Here is a chart that plots a pitchers Strikeouts minus Walks on the X-axis and runs allowed per 9IP on the y-axis.
image

That’s what an r=.75 chart looks like.  And this was done by looking only a pitcher’s walks and strikeout and nothing else.  I know, pretty cool.  Anything we do beyond this point is going to be gravy.

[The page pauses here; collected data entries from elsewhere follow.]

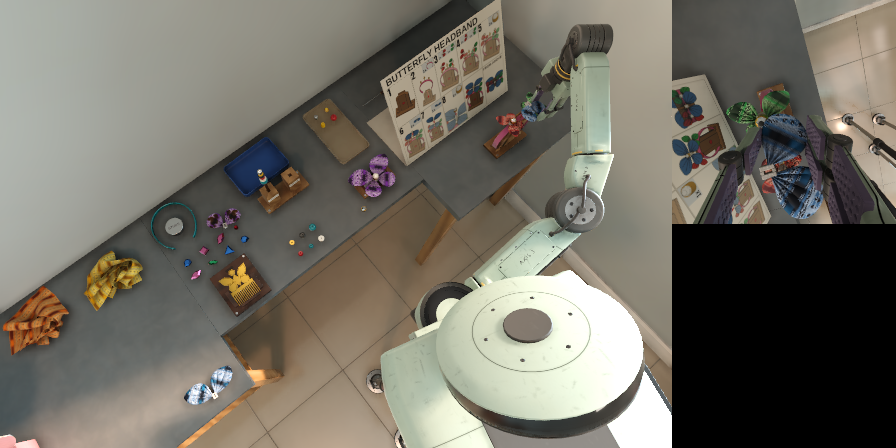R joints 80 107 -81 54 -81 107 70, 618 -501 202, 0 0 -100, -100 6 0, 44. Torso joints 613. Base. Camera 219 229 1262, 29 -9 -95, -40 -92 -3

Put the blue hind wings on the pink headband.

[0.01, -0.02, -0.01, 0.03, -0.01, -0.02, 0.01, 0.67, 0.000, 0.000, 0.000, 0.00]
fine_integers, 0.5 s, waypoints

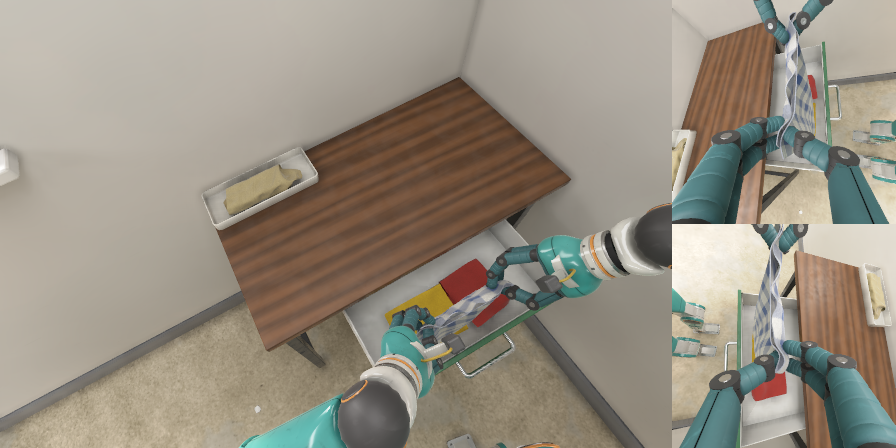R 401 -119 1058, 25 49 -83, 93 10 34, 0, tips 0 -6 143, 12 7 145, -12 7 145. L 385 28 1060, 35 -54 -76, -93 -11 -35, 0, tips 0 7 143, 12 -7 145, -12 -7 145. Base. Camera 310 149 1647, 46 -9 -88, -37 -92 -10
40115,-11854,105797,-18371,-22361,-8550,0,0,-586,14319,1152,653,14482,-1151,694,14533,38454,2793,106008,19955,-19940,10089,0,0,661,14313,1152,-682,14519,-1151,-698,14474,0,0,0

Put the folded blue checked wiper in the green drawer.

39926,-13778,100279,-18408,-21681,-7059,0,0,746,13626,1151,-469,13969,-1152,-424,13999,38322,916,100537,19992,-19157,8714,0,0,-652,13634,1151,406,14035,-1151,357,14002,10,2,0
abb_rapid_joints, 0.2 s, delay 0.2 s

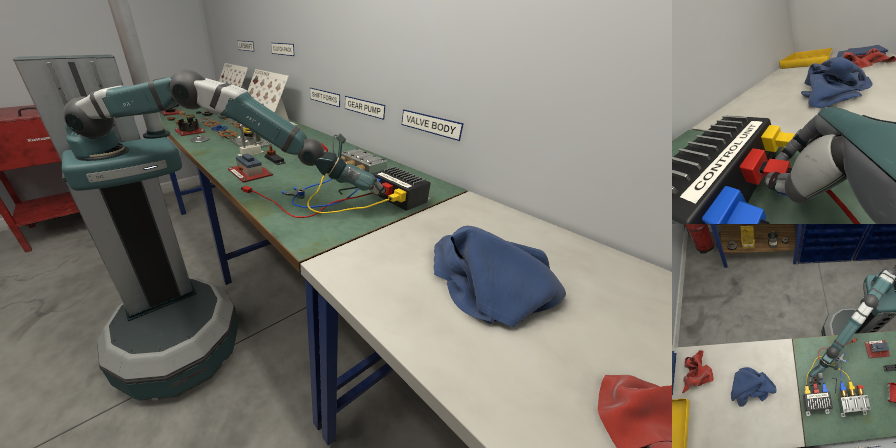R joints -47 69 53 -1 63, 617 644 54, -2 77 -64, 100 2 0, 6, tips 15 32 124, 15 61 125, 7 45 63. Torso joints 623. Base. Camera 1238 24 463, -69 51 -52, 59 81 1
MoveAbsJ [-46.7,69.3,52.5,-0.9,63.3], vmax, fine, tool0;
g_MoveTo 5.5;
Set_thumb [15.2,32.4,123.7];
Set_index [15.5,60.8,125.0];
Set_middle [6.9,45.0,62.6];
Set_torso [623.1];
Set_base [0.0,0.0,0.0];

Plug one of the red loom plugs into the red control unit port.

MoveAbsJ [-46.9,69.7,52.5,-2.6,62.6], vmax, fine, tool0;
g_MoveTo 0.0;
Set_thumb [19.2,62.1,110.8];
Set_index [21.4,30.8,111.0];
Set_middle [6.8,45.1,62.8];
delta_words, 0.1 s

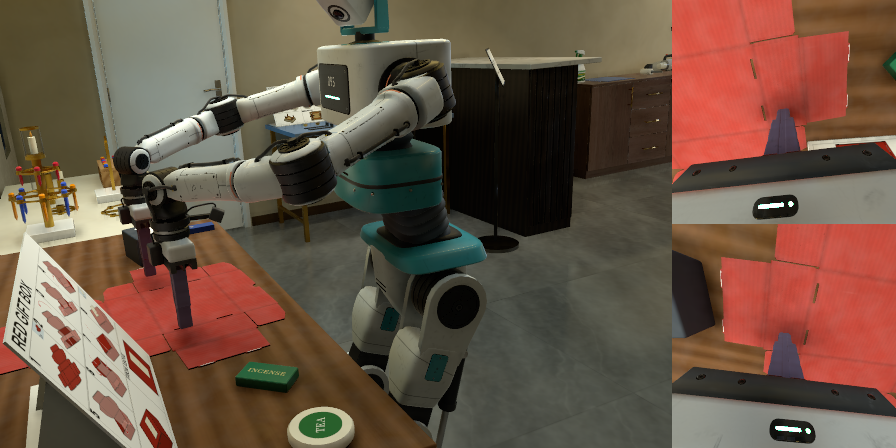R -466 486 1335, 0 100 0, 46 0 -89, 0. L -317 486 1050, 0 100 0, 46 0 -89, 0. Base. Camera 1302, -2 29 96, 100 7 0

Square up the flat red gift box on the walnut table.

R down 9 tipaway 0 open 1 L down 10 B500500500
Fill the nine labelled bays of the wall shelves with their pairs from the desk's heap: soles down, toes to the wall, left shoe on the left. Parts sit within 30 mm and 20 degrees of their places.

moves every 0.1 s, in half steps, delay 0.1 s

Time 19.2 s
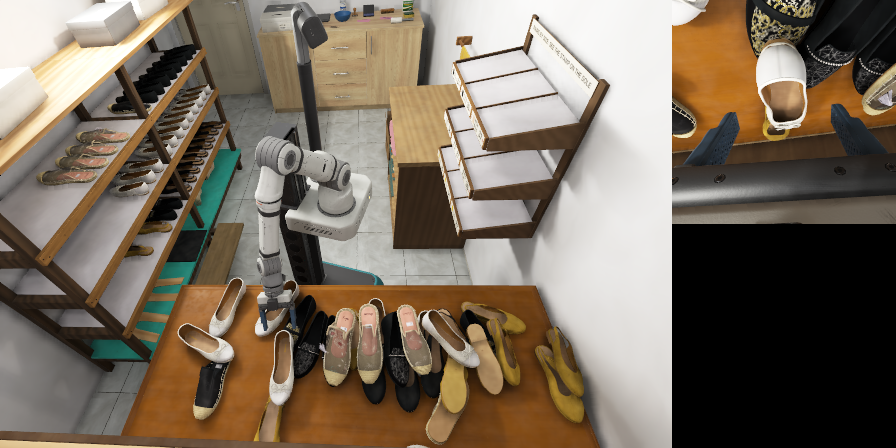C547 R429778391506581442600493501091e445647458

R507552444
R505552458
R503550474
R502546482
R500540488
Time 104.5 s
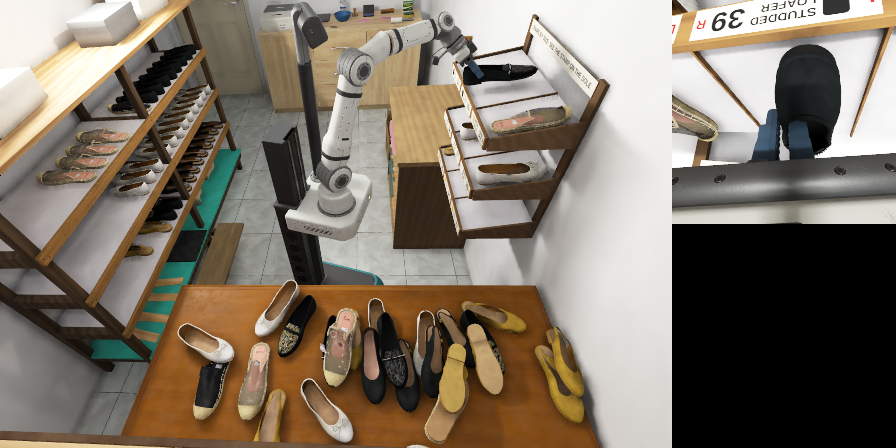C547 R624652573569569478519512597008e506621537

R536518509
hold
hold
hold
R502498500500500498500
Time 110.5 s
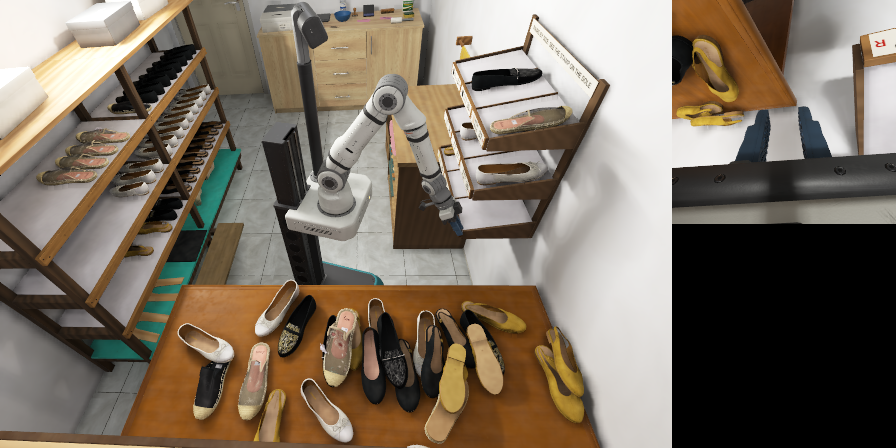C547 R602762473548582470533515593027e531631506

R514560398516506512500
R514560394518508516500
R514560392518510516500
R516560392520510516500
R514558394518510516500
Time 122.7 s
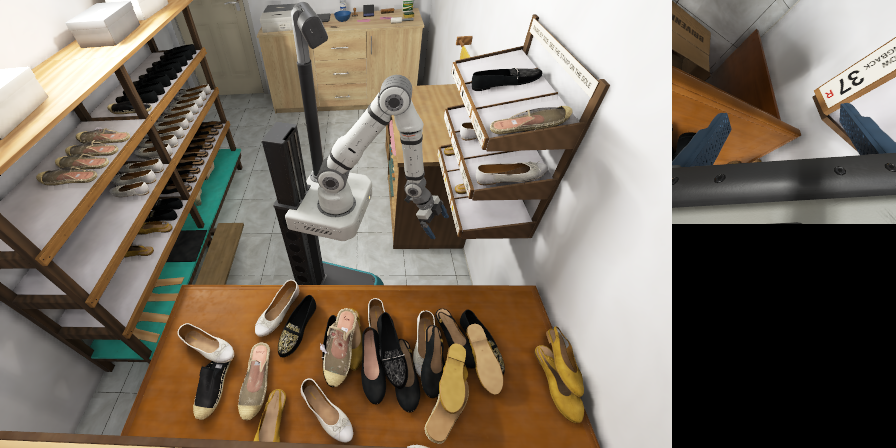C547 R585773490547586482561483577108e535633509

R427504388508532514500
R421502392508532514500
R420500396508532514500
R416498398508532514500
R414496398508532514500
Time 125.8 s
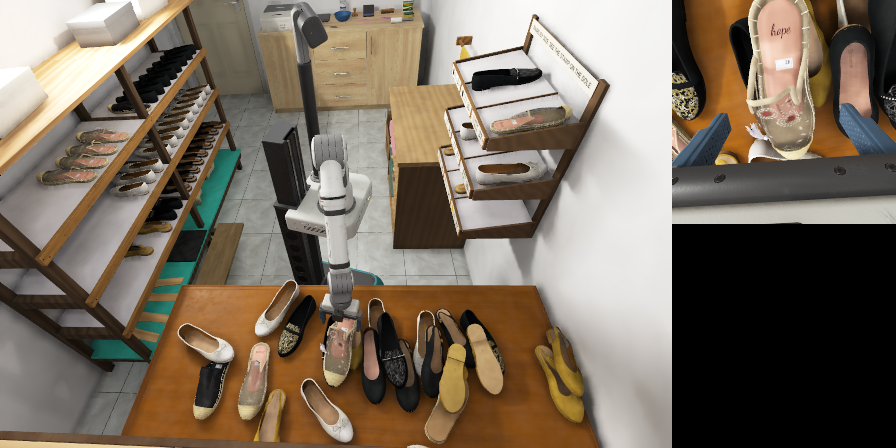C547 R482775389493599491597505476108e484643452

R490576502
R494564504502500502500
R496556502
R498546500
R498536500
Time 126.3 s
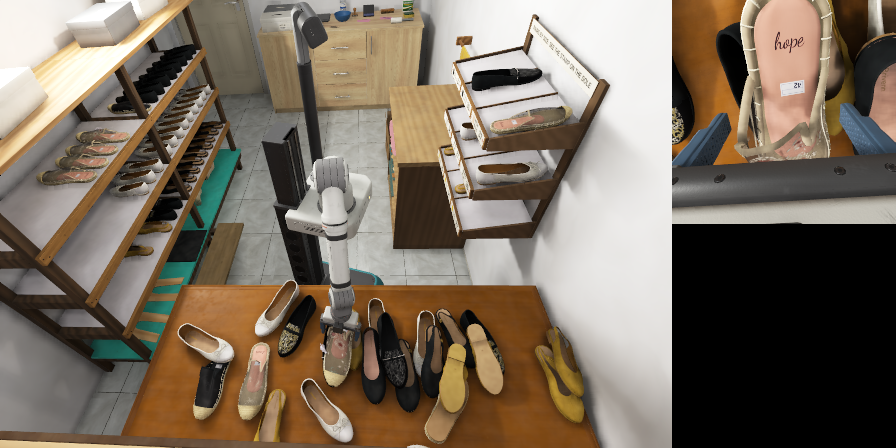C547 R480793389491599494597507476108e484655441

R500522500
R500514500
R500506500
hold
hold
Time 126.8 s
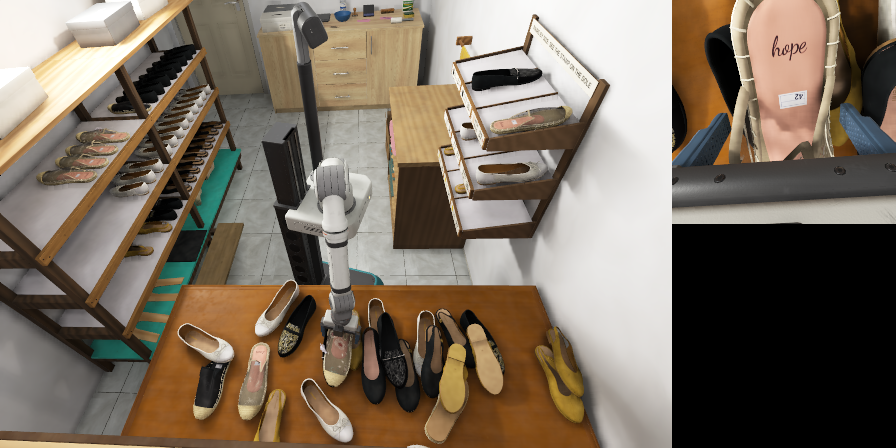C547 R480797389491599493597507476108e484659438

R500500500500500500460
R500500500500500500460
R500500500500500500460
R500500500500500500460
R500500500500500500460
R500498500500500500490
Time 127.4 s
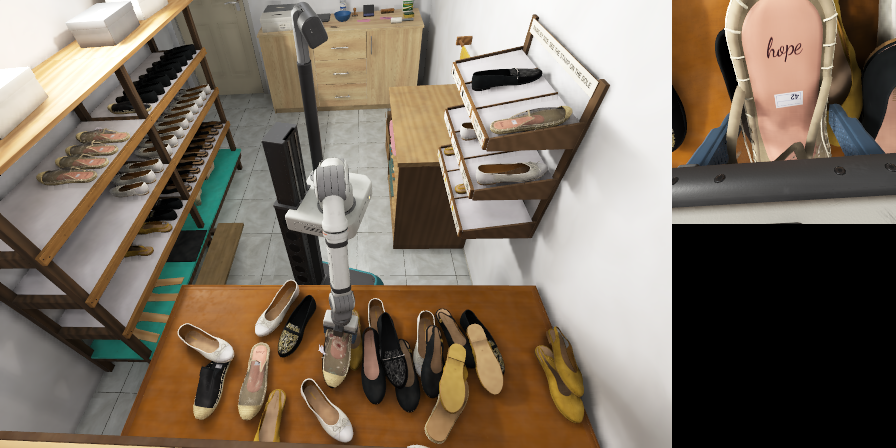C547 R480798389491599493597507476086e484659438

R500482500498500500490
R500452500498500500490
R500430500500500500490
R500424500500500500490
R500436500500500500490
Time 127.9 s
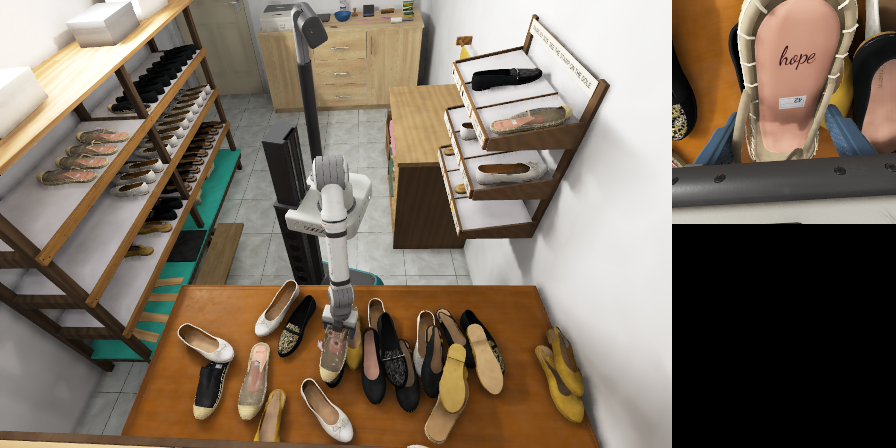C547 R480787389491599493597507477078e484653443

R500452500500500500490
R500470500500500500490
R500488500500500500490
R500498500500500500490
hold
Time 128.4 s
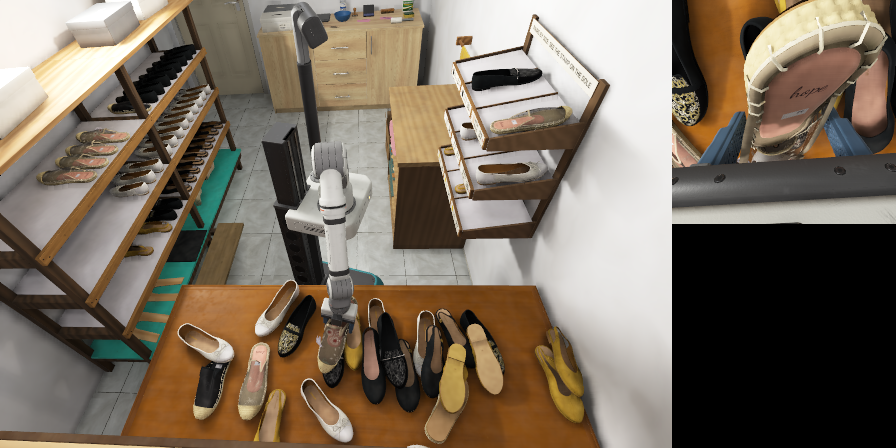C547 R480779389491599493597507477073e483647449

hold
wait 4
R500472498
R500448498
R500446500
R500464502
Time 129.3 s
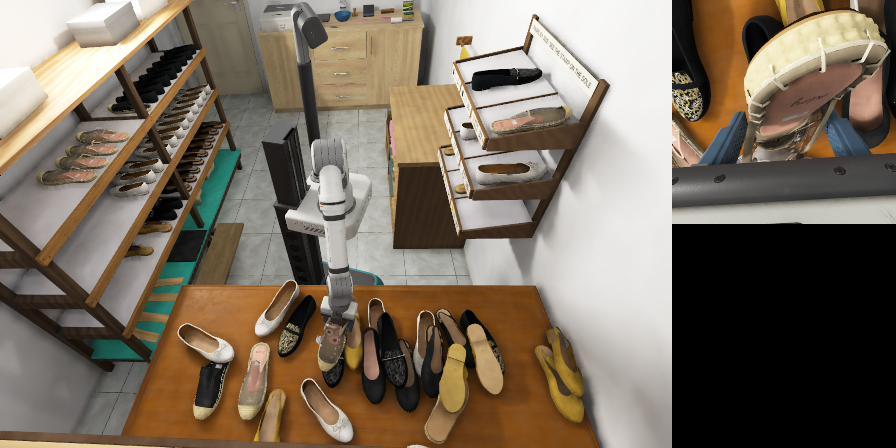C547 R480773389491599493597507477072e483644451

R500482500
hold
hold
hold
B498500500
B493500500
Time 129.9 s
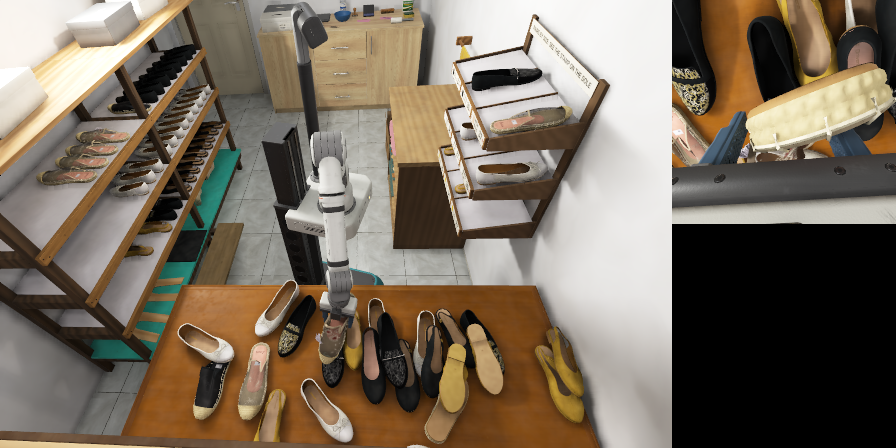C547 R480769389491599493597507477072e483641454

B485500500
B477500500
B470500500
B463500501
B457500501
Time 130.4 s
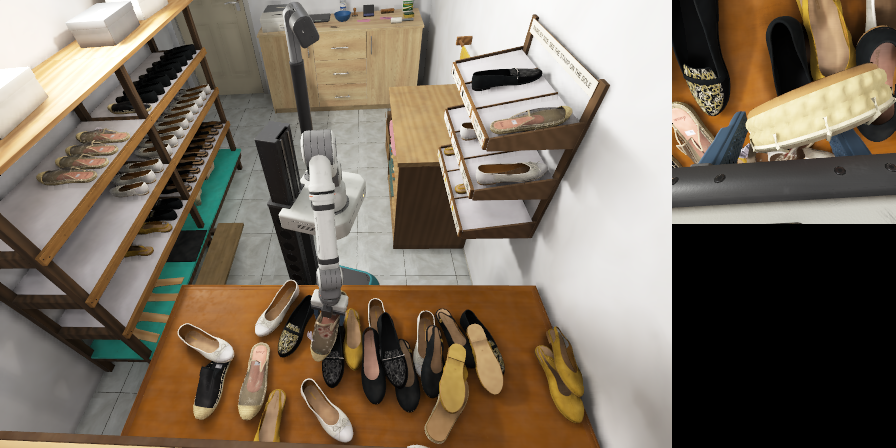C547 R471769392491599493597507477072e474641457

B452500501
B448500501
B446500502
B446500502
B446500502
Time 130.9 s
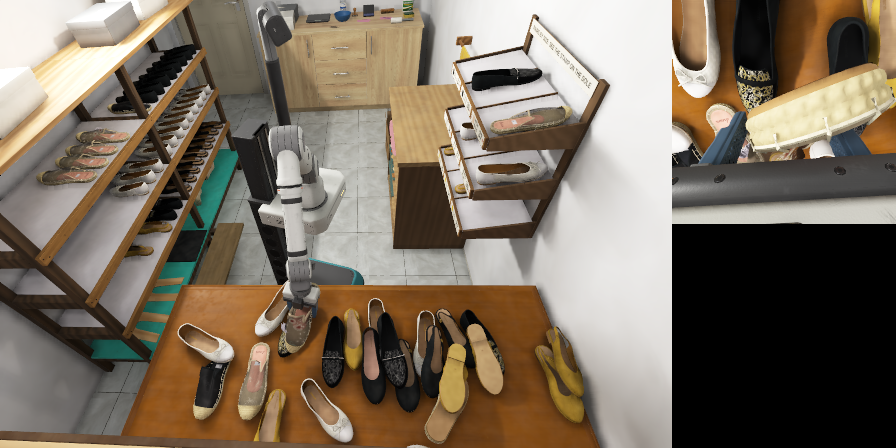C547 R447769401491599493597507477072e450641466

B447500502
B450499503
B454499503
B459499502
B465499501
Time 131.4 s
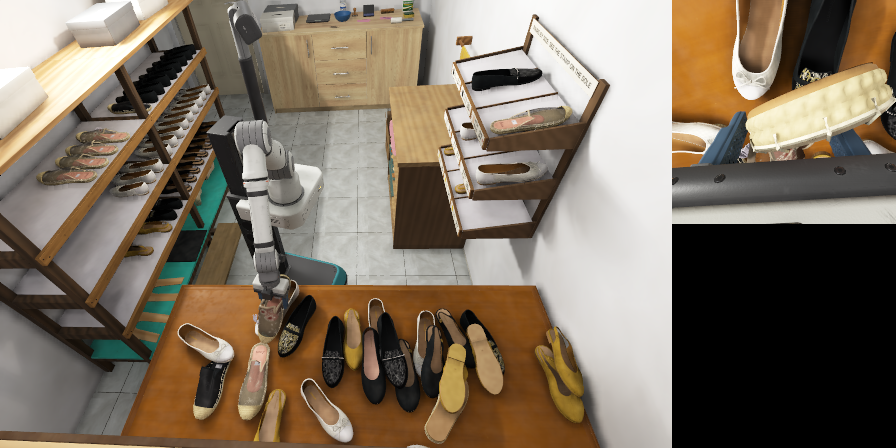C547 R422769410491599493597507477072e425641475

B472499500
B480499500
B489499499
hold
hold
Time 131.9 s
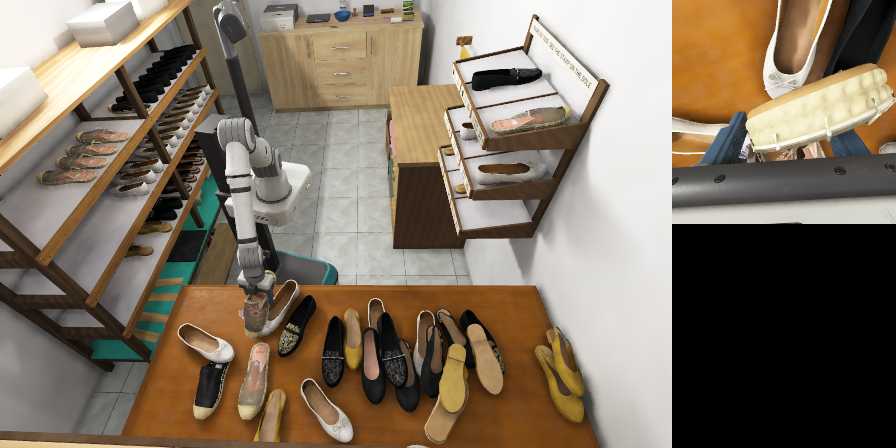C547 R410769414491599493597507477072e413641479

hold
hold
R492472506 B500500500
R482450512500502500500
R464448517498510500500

I’ll get to part 2 next time.

#1          (see all posts) 2010/03/08 (Mon) @ 22:40

This is *great*.

I take it runs allowed was chosen because you are explicitly looking at the component of pitcher performance that includes fielding?


#2    Tangotiger      (see all posts) 2010/03/08 (Mon) @ 22:59

Actually, ER is stupid and silly and ridiculous.  And I’m being nice.  I see no point to its existence in this day and age.

When we look at runs allowed, it’s a combination of pitching and fielding.  When we look at ER, it’s a combination of pitching and fielding and capriciousness and illogic, and bias in that a GB pitcher allows more unearned runs than a FB pitcher.

When we want to do our mappings of inputs to outputs, the inputs (hits, walks, SO, HR, batted ball, etc) all lead to RUNS.  ER is something made up that means nothing.

Finally, if you look at year-to-year stats of pitchers who change teams, the fielding component will cancel out (given enough pitchers).  And so, the flimsiest of reasons to have ER goes away, and again, all we care about is runs.

I can’t tell you the distaste I have for ER.


#3    Nick Steiner      (see all posts) 2010/03/08 (Mon) @ 23:14

So why the hell did you scale FIP to it? wink

I should wait for part two, but I’m curious as to why you don’t consider tRA the Marcels of batted ball DIPS.  It just takes the 8 outcomes (K, BB, HR, HBP, FB%, GB%, LD%, PU%), and divides the sum of the expected runs by the sum of the expected outs and multiplies by 27.  It doesn’t mess around with regression and a constant, because it is already scaled perfectly to RA because it uses Linear Weights.


#4    MGL      (see all posts) 2010/03/08 (Mon) @ 23:37

Great stuff so far.  Really well explained.  And yes, taking out errors to get ER is like taking out singles and calling the result “non-singles runs allowed.” Errors are merely another offense event.  It’s not like singles, doubles, and triples have nothing to do with fielding.  On top of that, as Tango says, we have the bias associated with a pitcher’s GB and FB tendencies as well as the bias associated with batted ball percentages (of TBF).  If a pitcher allows a lot of batted balls, he will give up more runs.  Part of giving up runs via batted balls is giving your defense a “chance” to make errors.  Why in the world would you want to factor that out when assessing or rewarding a pitcher?  Part of what makes a high K pitcher a good pitcher is that he does not allow a lot of balls in play and one of the reasons that balls in play are bad is because fielders can and do make errors on them!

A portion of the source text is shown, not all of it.